Wir haben bereits etabliert, dass ich alles mit Jazz liebe. Bunt oder Blau ganz offensichtlich auch. Matthias und Sebastian (die Veranstalter) sind selbst komplett verwurzelt in der Szene und haben mich mit ihrer Auswahl bisher noch nicht enttäuscht. Hier jetzt also zuletzt eine Empfehlung für ein Quartett, auf das ich selbst maximal gespannt bin: So Sorry. Es ist zwar erst ein Song offiziell (abseits von Soundcloud) draußen, aber der läuft bei mir gerade auf Dauerschleife. FLINTA* am Bass und am Singen – lieb ich ja. Vor allem, wenn sie die Musik produzieren, die ich hören will, wenn ich auf dem Küchenboden sitze und eine Existenzkrise habe.

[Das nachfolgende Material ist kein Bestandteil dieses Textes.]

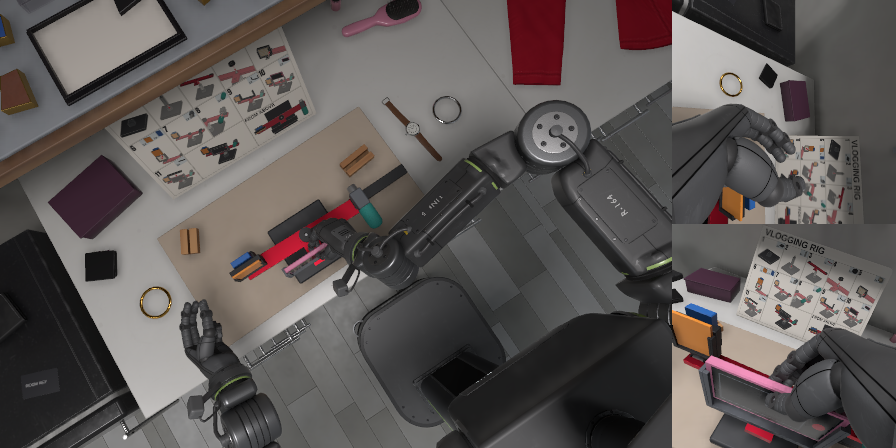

Keine Sorge, live werden genügend Songs auf euch warten – die vier stehen nicht zum ersten Mal auf einer Festival-Bühne und ich für meinen Teil freu mich wahnsinnig drauf.

Nicht schwer also, hier erst mal nur einen Song zu empfehlen. Wirklich tut euch einen Gefallen und hört hier rein: So Sorry – Everytime you leave.

Sebastian Lindecke (l.) und Matthias Spruch (r.) sind die Macher vom Festival. Foto: Lennart Neuhaus.

Vielleicht kennt ihr die Organisatoren vom Bunt oder Blau schon von anderen Events, wie dem Discojazz. Da haben sie in den letzten Monaten reichlich Rubbellose für das Festival verteilt, schaut also noch mal in eure Geldbörsen rein, ob ihr da nicht was vergessen habt. Und ansonsten findet ihr hier Tickets. Wir sehen uns da!